- Title: Balkan families honour wartime missing on International Day of the Disappeared
- Date: 30th August 2019
- Summary: PEOPLE PASSING BY POSTERS
- Embargoed: 13th September 2019 17:26
- Keywords: International Day of the Disappeared missing people war western Balkans Yugoslavia
- Location: PRISTINA, KOSOVO / VINKOVCI, CROATIA/ SARAJEVO, BOSNIA-HERZEGOVINA
- City: PRISTINA, KOSOVO / VINKOVCI, CROATIA/ SARAJEVO, BOSNIA-HERZEGOVINA
- Country: Kosovo
- Topics: Conflicts/War/Peace
- Reuters ID: LVA006AUEUIPL
- Aspect Ratio: 16:9
- Story Text: Families of thousands of people still missing from wars in the former Yugoslavia rallied throughout the region on Friday (August 30), the International Day of the Disappeared, to draw attention to their plight.
The wars in the former Yugoslavia ended almost two decades ago, but more than 10,000 people are still missing in Croatia, Bosnia, Kosovo, Montenegro, Macedonia and Serbia, according to official data and estimates.
Most of those whose fate still remains unknown have vanished in Bosnia, devastated by the worst of the conflicts and scarred by atrocities such as the genocide at Srebrenica.
According to the Bosnian Missing Persons Institute, of around 35,000 people reported missing during the conflict, 7,206 are still unaccounted for.
Bodies are discovered regularly, but with entire families wiped out in the conflict and lack of political will among the wartime foes - Serbs, Croats and Bosniaks - the identification is painfully slow.
The Bosnian war claimed nearly 100,000 lives and displaced millions.
The unwillingness to cooperate is a major hurdle in improving relations between Croatia, a member of the European Union since 2013, and Serbia.
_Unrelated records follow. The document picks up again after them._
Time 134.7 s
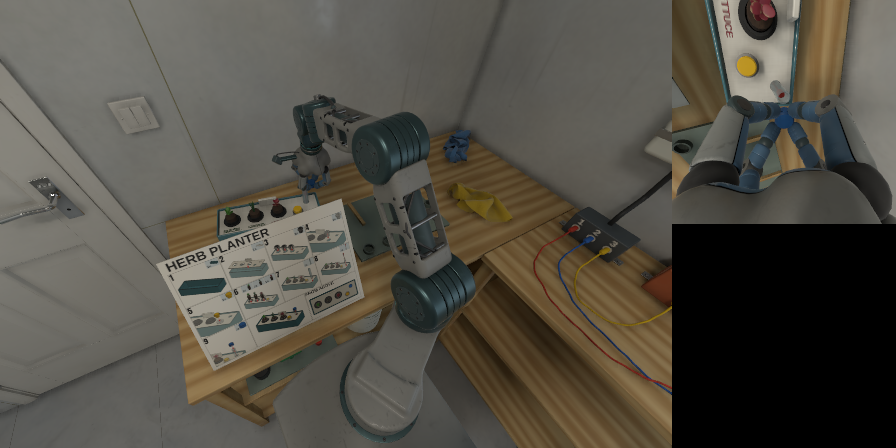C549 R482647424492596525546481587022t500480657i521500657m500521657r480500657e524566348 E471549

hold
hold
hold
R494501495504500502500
Croatia is searching for 1,892 people who disappeared during the war for independence from Yugoslavia and the fighting with Serb insurgents between 1991 and 1995. Of that, 411 cases refer to the killed whose remains had not been found, the Croatian government says.
In Kosovo, the former Serbian province with an Albanian majority which in 1998 rebelled for independence 1,653 people are still missing, the EU Rule of Law mission in Kosovo said, without breaking down their ethnicity.
Most are Albanians, but people representing other ethnic groups have also gone missing during the fighting and after Belgrade's forces pulled out of the territory in the wake of NATO bombing which brought about the end of the war in 1999.
With Belgrade and Pristina not talking to each other, the search for those still missing is even more complicated.
The last of the Yugoslav conflicts occurred in what is now North Macedonia, when ethnic Albanian guerrillas launched an armed insurgency for more rights. There are 22 officially reported cases of people gone missing, but non-governmental organizations estimate the number at around 200.
Wars were not fought on the soil of Serbia proper, but Belgrade authorities say that around 4,000 Serbs are still missing in the region.